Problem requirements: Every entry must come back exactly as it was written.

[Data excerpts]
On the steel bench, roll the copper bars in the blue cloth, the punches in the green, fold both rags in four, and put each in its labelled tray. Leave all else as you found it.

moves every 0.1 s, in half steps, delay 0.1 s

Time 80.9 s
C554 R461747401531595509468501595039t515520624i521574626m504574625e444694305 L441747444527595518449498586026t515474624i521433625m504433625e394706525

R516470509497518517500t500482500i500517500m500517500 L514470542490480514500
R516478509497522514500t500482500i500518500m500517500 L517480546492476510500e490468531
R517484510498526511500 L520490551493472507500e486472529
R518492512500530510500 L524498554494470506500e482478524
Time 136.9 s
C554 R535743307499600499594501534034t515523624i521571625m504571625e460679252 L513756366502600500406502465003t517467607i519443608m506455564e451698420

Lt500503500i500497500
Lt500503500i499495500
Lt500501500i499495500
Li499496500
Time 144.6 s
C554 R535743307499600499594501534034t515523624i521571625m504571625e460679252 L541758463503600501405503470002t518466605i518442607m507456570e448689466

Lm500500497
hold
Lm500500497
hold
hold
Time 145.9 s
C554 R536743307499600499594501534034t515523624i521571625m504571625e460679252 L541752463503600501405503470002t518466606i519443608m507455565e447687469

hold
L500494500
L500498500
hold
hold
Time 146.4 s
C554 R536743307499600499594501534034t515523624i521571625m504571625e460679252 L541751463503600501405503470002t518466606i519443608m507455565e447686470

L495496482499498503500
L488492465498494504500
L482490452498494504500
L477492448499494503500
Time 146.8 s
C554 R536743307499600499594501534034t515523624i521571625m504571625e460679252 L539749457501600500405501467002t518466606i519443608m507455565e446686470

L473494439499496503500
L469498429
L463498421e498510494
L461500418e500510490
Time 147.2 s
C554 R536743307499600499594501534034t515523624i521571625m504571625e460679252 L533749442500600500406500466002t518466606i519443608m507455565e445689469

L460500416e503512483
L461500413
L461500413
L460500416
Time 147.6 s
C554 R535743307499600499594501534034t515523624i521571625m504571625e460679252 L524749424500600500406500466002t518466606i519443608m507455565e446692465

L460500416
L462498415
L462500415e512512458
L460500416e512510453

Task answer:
On the steel bench, roll the copper bars in the blue cloth, the punches in the green, fold both rags in four, and put each in its labelled tray. Leave all else as you found it.

moves every 0.1 s, in half steps, delay 0.1 s

Time 80.9 s
C554 R461747401531595509468501595039t515520624i521574626m504574625e444694305 L441747444527595518449498586026t515474624i521433625m504433625e394706525

R516470509497518517500t500482500i500517500m500517500 L514470542490480514500
R516478509497522514500t500482500i500518500m500517500 L517480546492476510500e490468531
R517484510498526511500 L520490551493472507500e486472529
R518492512500530510500 L524498554494470506500e482478524
Time 136.9 s
C554 R535743307499600499594501534034t515523624i521571625m504571625e460679252 L513756366502600500406502465003t517467607i519443608m506455564e451698420

Lt500503500i500497500
Lt500503500i499495500
Lt500501500i499495500
Li499496500
Time 144.6 s
C554 R535743307499600499594501534034t515523624i521571625m504571625e460679252 L541758463503600501405503470002t518466605i518442607m507456570e448689466

Lm500500497
hold
Lm500500497
hold
hold
Time 145.9 s
C554 R536743307499600499594501534034t515523624i521571625m504571625e460679252 L541752463503600501405503470002t518466606i519443608m507455565e447687469

hold
L500494500
L500498500
hold
hold
Time 146.4 s
C554 R536743307499600499594501534034t515523624i521571625m504571625e460679252 L541751463503600501405503470002t518466606i519443608m507455565e447686470

L495496482499498503500
L488492465498494504500
L482490452498494504500
L477492448499494503500
Time 146.8 s
C554 R536743307499600499594501534034t515523624i521571625m504571625e460679252 L539749457501600500405501467002t518466606i519443608m507455565e446686470

L473494439499496503500
L469498429
L463498421e498510494
L461500418e500510490
Time 147.2 s
C554 R536743307499600499594501534034t515523624i521571625m504571625e460679252 L533749442500600500406500466002t518466606i519443608m507455565e445689469

L460500416e503512483
L461500413
L461500413
L460500416
Time 147.6 s
C554 R535743307499600499594501534034t515523624i521571625m504571625e460679252 L524749424500600500406500466002t518466606i519443608m507455565e446692465

L460500416
L462498415
L462500415e512512458
L460500416e512510453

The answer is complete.